"I have been doing art since I could walk, essentially," Linkhorn said. "My grandfather worked for GE but he did cartoons on the side, and he taught me how to draw at a very young age. I've just been doing it ever since."
Linkhorn planned to study engineering and physics, but quickly declared a studio art major and digital arts minor her sophomore year.
"[It] was a huge mistake because I don't like math," Linkhorn joked of her original plans. "I was trying to look for something creative and denied the whole art thing for a while. College was really a wake-up call because I didn't realize until I was here that there were career paths for art."
Linkhorn concentrates on drawing and animation specifically.
"I do a lot of pen and ink work that is very illustrative," she said, citing comics-style drawings as one of her focuses.

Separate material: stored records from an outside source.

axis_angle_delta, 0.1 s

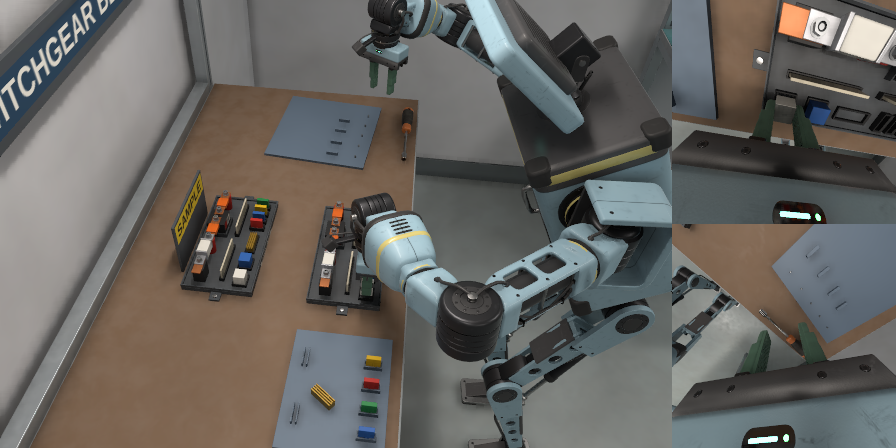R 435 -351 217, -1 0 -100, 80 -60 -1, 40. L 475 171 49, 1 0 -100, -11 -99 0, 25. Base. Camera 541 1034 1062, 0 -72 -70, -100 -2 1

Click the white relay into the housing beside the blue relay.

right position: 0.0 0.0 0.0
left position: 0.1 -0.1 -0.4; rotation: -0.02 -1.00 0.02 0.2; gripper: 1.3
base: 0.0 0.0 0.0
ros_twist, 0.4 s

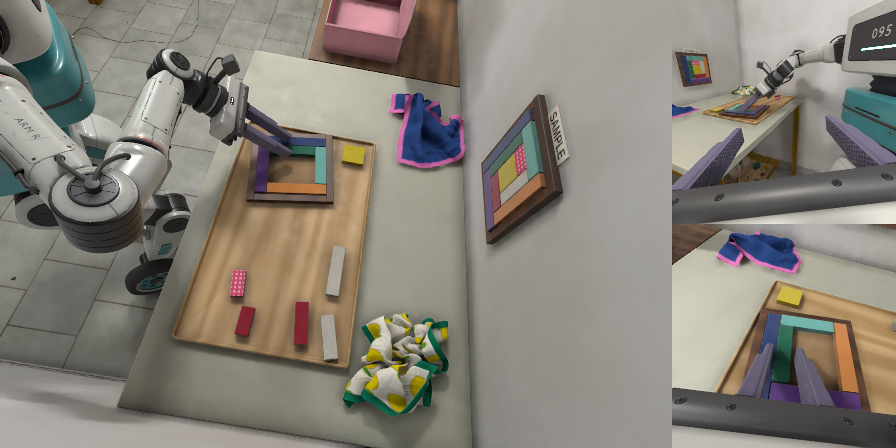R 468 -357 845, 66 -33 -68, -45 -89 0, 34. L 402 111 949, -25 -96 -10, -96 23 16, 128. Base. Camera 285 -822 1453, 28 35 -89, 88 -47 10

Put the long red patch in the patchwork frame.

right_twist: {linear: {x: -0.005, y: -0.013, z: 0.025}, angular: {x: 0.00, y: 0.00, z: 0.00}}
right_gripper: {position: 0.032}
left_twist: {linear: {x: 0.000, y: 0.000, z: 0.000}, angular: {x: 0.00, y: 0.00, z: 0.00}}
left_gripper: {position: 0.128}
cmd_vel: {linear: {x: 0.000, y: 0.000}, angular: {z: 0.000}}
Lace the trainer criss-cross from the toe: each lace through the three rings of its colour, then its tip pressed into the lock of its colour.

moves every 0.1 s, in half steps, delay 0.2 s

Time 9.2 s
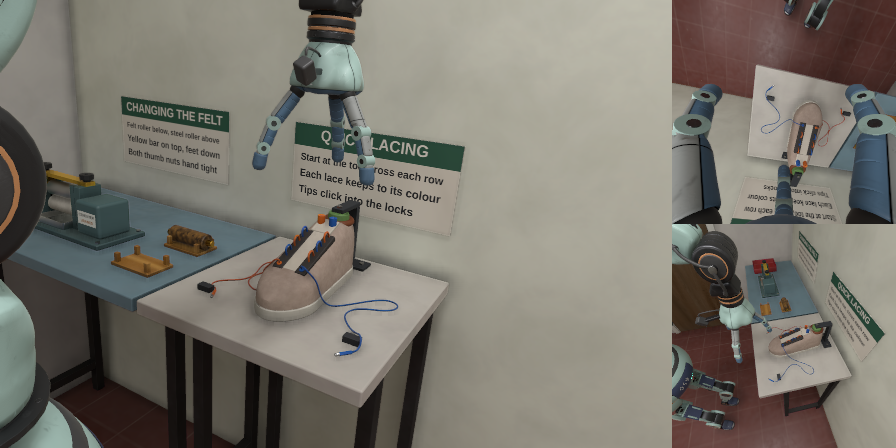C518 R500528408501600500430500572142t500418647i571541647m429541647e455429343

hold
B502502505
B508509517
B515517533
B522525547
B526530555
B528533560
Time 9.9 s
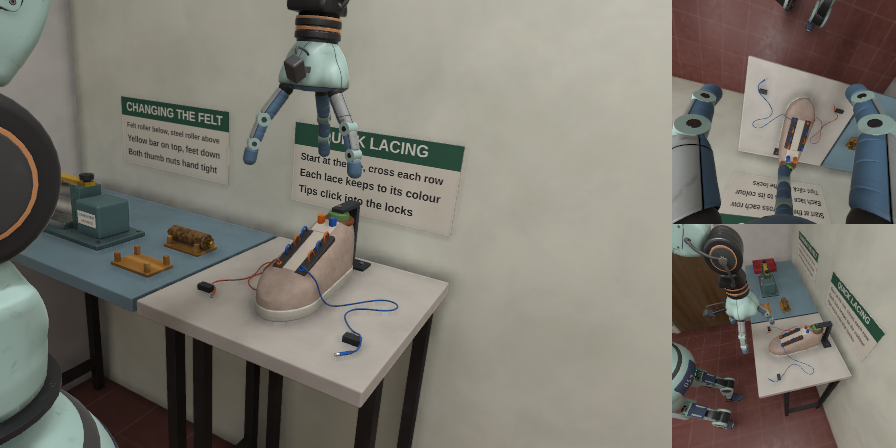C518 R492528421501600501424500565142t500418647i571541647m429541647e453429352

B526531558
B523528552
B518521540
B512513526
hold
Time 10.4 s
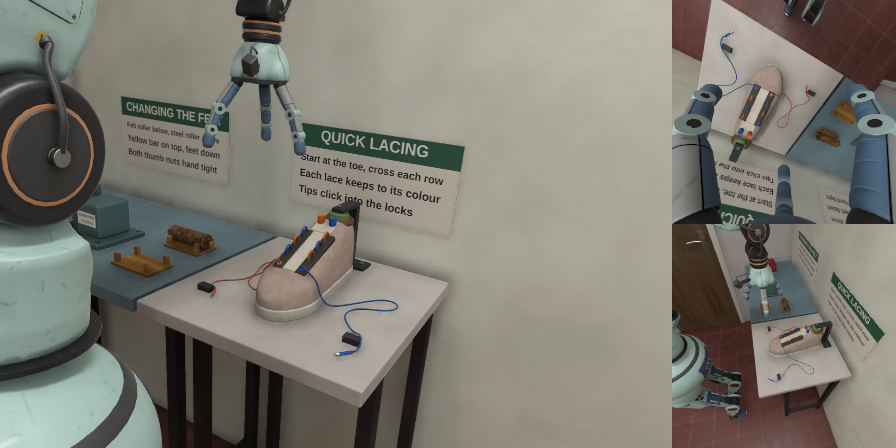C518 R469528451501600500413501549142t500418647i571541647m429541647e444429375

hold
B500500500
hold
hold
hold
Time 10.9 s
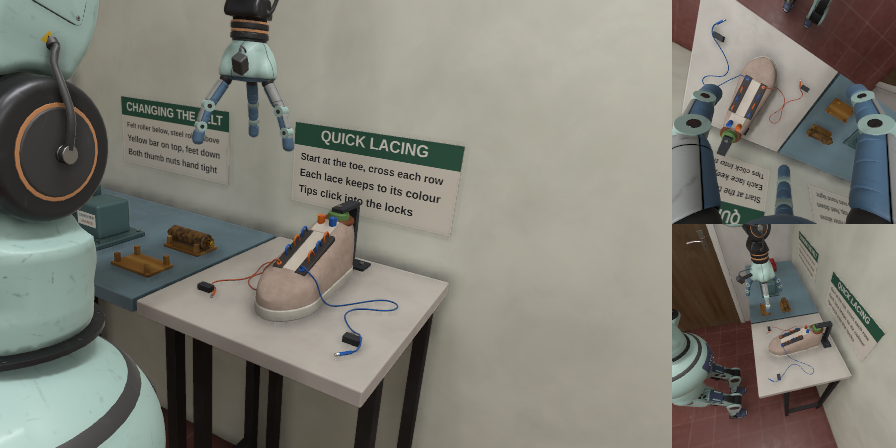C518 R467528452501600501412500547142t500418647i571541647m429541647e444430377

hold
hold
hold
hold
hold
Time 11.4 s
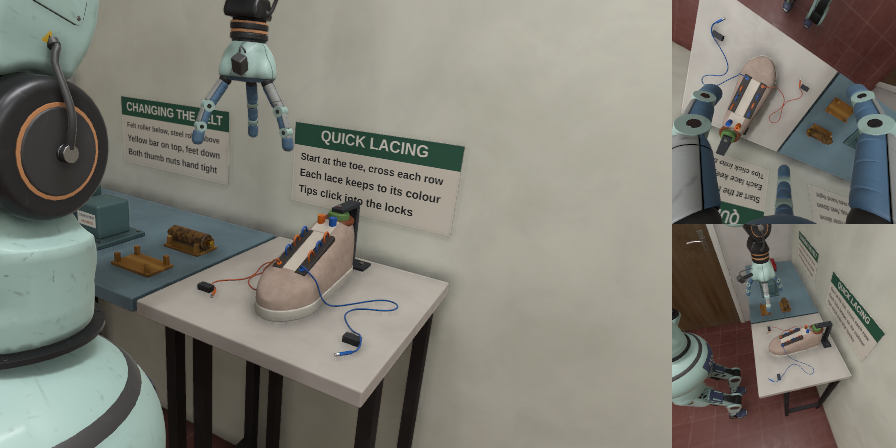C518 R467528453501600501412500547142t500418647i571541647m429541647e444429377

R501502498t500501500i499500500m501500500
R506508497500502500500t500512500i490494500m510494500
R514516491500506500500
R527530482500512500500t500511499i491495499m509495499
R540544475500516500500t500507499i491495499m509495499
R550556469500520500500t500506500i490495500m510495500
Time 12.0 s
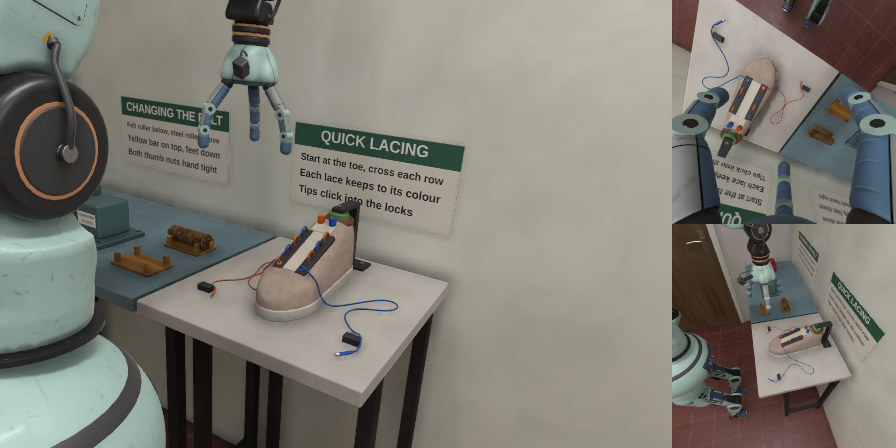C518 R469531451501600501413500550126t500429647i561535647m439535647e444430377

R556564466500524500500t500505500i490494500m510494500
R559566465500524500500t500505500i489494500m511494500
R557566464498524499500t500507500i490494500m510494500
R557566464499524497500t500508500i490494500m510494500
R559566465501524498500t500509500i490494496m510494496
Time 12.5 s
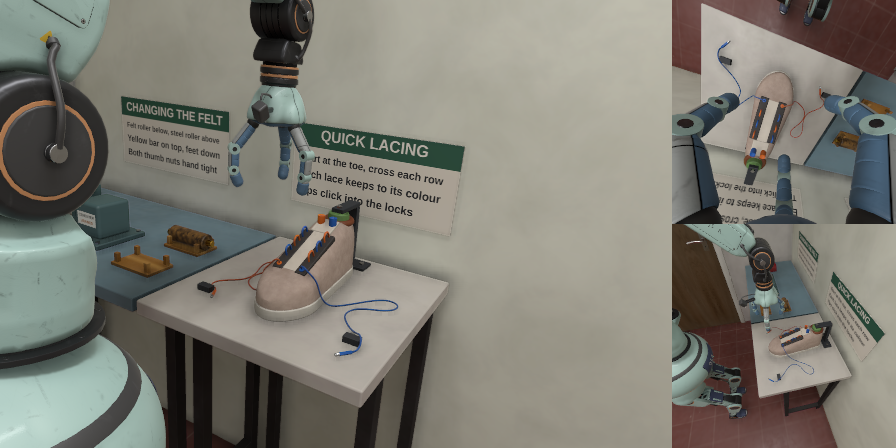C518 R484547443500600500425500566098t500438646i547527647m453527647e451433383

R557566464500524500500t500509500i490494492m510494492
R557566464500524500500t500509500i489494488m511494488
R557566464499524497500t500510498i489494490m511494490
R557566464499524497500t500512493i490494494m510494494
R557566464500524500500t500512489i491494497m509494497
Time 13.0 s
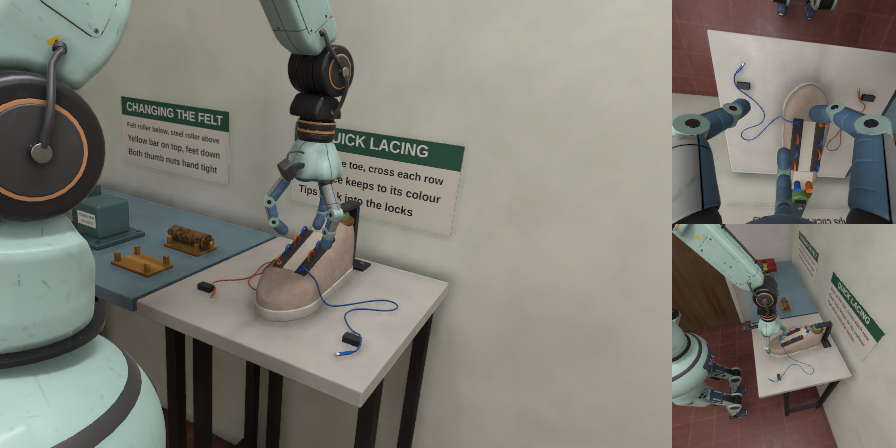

Outside her coursework, Linkhorn remains committed to infusing the arts to her extracurricular life.
She works at TiltFactor Laboratory, an interdisciplinary innovation studio that designs and studies games for social impact and is led by digital humanities professor Mary Flanagan.
After Dartmouth, Linkhorn said she hopes to continue working on graphics, art and animation for the game and film industries.
This spring, Linkhorn is busy preparing for exhibitions in both the studio art and digital arts departments. The studio arts senior majors show will open on May 14.